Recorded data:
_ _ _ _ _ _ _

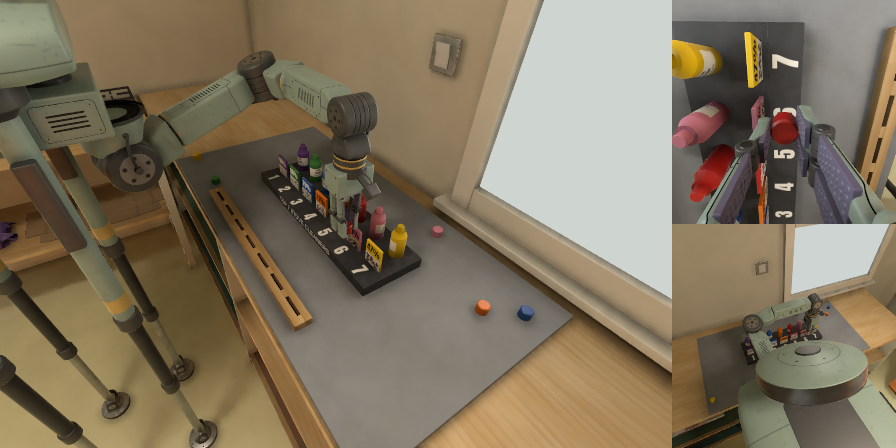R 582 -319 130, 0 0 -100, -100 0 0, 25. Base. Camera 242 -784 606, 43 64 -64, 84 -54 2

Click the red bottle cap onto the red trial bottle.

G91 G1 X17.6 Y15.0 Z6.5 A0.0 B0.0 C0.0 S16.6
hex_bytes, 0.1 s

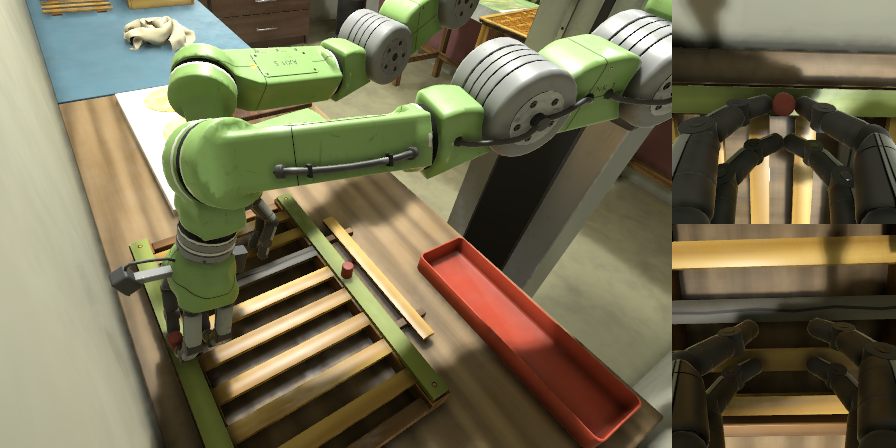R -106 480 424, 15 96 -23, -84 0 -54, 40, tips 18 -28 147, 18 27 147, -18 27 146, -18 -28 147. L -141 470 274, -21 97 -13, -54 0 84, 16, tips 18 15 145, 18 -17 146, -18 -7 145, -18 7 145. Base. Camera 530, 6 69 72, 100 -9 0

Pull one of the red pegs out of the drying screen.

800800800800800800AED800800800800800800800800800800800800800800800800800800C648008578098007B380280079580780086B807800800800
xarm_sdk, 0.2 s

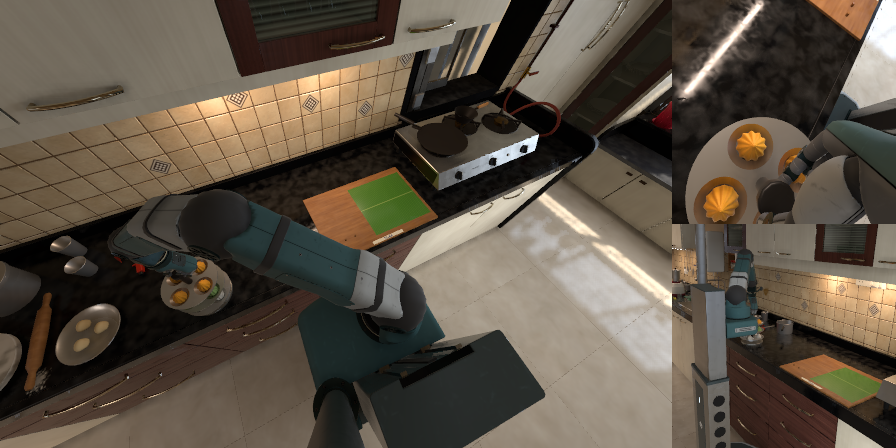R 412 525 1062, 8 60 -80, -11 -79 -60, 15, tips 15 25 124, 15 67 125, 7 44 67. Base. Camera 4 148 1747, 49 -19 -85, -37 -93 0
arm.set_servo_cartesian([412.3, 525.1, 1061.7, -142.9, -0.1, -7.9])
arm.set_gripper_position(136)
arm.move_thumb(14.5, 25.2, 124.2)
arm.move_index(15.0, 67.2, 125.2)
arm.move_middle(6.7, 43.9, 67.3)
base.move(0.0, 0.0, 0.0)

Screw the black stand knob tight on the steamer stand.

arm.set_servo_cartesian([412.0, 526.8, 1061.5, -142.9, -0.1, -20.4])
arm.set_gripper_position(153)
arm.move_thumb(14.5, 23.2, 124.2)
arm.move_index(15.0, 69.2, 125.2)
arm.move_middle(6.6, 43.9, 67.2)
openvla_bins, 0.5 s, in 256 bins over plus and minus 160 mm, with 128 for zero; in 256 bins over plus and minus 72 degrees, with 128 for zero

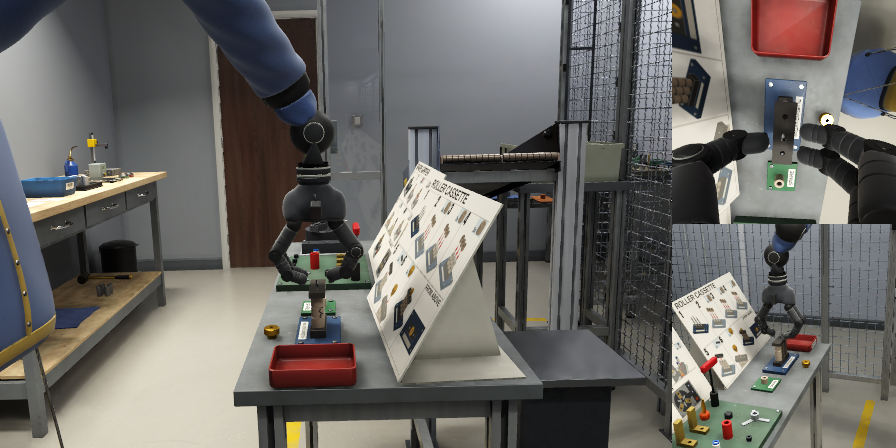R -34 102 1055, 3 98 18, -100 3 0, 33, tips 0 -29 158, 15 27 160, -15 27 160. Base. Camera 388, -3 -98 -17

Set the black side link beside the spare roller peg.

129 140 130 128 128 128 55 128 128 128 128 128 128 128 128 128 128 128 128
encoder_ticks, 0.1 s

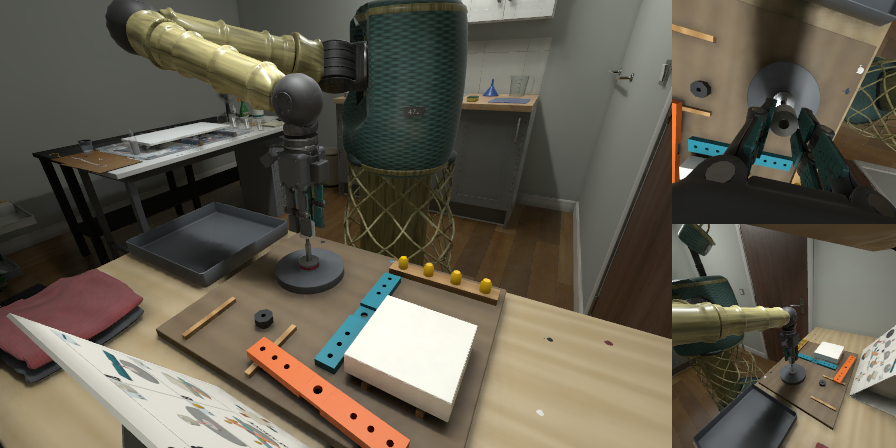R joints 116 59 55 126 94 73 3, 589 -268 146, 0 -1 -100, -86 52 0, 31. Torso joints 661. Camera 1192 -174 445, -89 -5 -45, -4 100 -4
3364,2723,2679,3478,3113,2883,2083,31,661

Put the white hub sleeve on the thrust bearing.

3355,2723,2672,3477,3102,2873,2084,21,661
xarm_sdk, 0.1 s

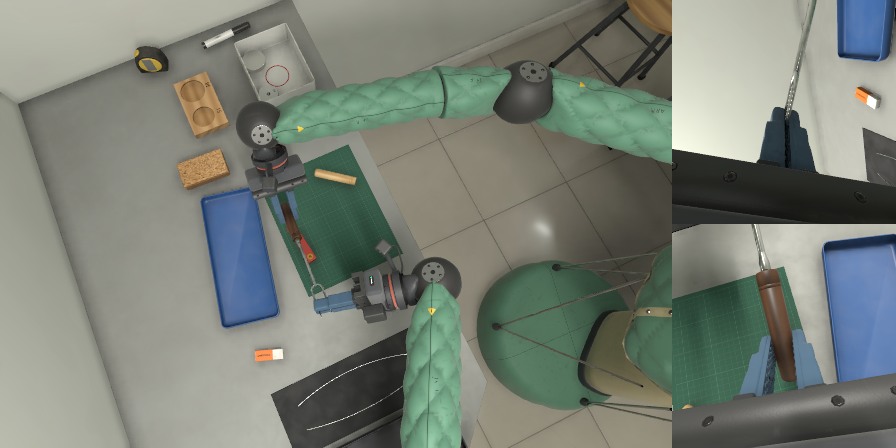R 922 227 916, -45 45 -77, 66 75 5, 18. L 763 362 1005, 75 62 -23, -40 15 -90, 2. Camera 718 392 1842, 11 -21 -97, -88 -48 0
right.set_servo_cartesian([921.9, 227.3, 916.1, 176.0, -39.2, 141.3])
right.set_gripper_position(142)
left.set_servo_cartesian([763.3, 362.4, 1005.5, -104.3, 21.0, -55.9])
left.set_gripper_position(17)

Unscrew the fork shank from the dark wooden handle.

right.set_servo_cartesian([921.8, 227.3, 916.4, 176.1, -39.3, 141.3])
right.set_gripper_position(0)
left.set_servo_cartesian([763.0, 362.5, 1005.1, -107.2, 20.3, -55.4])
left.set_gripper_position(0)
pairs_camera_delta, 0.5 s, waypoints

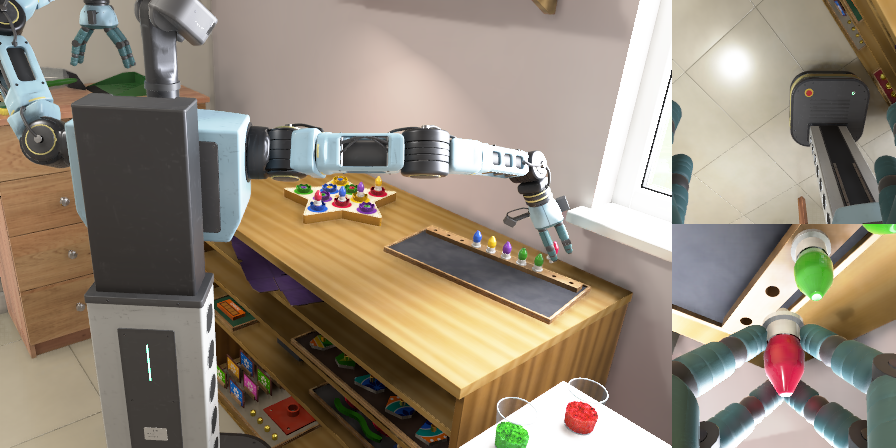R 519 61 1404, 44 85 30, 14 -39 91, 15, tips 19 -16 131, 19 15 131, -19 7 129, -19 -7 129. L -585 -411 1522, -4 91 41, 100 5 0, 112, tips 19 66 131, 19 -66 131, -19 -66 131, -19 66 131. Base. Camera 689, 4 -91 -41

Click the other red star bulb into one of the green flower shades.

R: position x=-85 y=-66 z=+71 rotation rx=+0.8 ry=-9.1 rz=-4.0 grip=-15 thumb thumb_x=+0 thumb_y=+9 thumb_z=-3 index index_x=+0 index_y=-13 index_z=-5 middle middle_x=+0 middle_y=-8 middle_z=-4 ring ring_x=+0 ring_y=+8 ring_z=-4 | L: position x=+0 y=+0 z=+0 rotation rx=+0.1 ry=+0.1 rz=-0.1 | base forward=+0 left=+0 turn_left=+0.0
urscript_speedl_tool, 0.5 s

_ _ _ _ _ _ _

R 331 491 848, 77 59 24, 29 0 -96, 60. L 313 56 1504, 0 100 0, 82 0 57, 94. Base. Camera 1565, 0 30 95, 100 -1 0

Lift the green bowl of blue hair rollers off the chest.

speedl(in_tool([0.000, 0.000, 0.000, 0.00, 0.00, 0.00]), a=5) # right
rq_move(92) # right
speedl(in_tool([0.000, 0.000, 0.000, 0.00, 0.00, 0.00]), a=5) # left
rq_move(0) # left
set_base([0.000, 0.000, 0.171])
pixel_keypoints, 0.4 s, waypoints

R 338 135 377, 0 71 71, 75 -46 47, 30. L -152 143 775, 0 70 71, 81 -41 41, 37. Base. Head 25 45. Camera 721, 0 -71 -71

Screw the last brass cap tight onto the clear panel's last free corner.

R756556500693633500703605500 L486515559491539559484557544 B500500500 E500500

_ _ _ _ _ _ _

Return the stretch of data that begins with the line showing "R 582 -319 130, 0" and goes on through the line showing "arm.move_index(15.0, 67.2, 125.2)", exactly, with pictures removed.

R 582 -319 130, 0 0 -100, -100 0 0, 25. Base. Camera 242 -784 606, 43 64 -64, 84 -54 2

Click the red bottle cap onto the red trial bottle.

G91 G1 X17.6 Y15.0 Z6.5 A0.0 B0.0 C0.0 S16.6
hex_bytes, 0.1 s

R -106 480 424, 15 96 -23, -84 0 -54, 40, tips 18 -28 147, 18 27 147, -18 27 146, -18 -28 147. L -141 470 274, -21 97 -13, -54 0 84, 16, tips 18 15 145, 18 -17 146, -18 -7 145, -18 7 145. Base. Camera 530, 6 69 72, 100 -9 0

Pull one of the red pegs out of the drying screen.

800800800800800800AED800800800800800800800800800800800800800800800800800800C648008578098007B380280079580780086B807800800800
xarm_sdk, 0.2 s

R 412 525 1062, 8 60 -80, -11 -79 -60, 15, tips 15 25 124, 15 67 125, 7 44 67. Base. Camera 4 148 1747, 49 -19 -85, -37 -93 0
arm.set_servo_cartesian([412.3, 525.1, 1061.7, -142.9, -0.1, -7.9])
arm.set_gripper_position(136)
arm.move_thumb(14.5, 25.2, 124.2)
arm.move_index(15.0, 67.2, 125.2)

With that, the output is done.